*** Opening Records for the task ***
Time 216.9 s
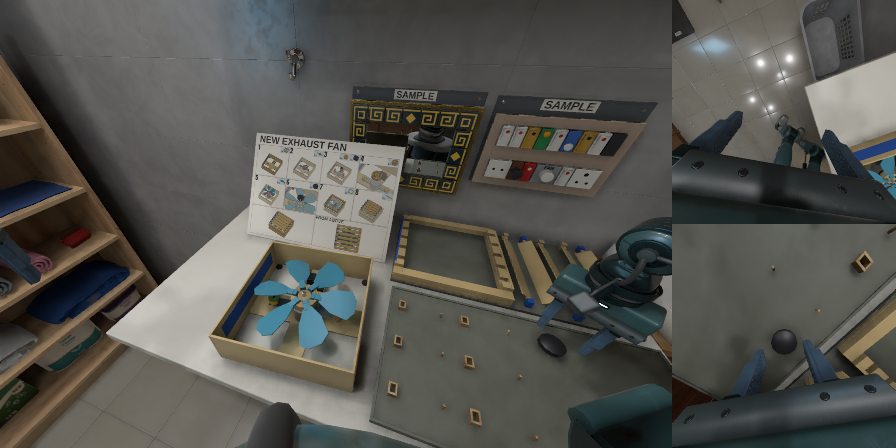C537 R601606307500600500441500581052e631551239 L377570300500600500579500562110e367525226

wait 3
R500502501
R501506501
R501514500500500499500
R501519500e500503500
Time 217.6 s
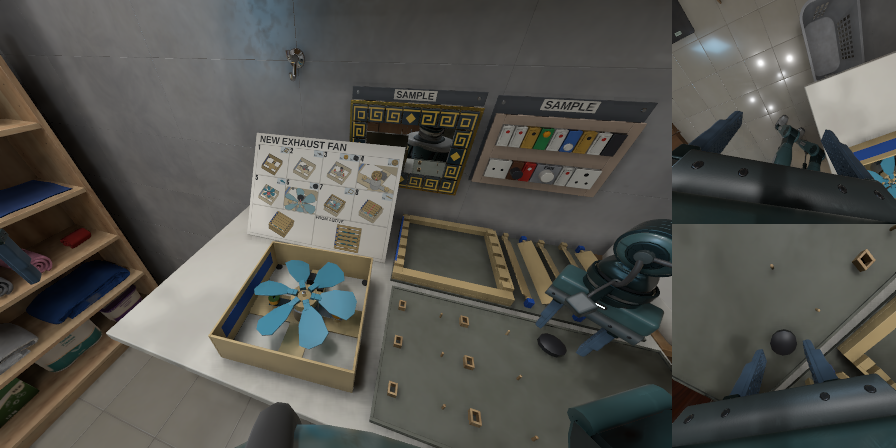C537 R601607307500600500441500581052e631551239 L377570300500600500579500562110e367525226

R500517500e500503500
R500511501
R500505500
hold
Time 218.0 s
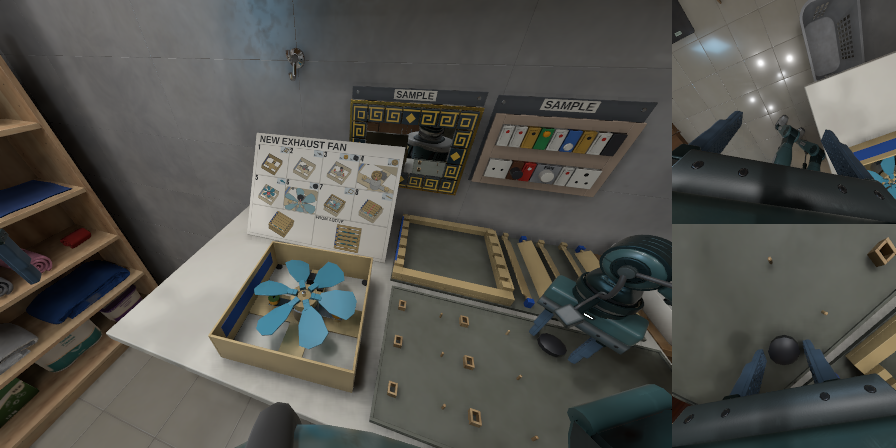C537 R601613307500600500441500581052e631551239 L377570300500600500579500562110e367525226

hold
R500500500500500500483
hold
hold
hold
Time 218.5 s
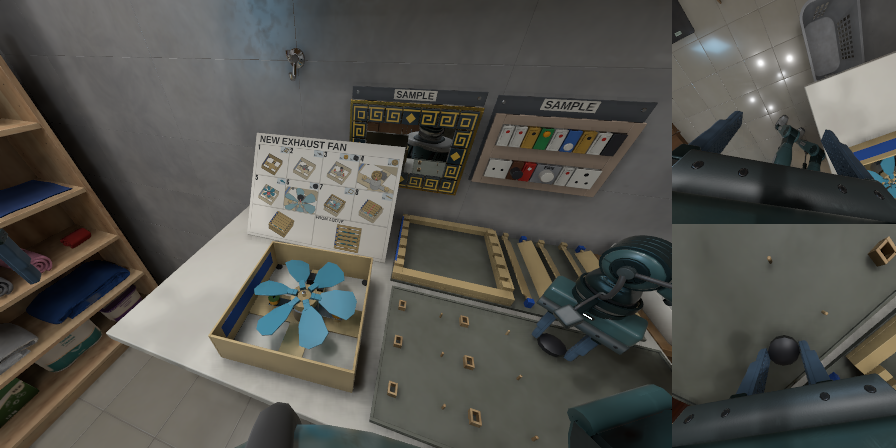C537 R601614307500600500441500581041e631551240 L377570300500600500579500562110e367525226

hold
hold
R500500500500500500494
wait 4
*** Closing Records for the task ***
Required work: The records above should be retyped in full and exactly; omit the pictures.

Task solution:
Time 216.9 s
C537 R601606307500600500441500581052e631551239 L377570300500600500579500562110e367525226

wait 3
R500502501
R501506501
R501514500500500499500
R501519500e500503500
Time 217.6 s
C537 R601607307500600500441500581052e631551239 L377570300500600500579500562110e367525226

R500517500e500503500
R500511501
R500505500
hold
Time 218.0 s
C537 R601613307500600500441500581052e631551239 L377570300500600500579500562110e367525226

hold
R500500500500500500483
hold
hold
hold
Time 218.5 s
C537 R601614307500600500441500581041e631551240 L377570300500600500579500562110e367525226

hold
hold
R500500500500500500494
wait 4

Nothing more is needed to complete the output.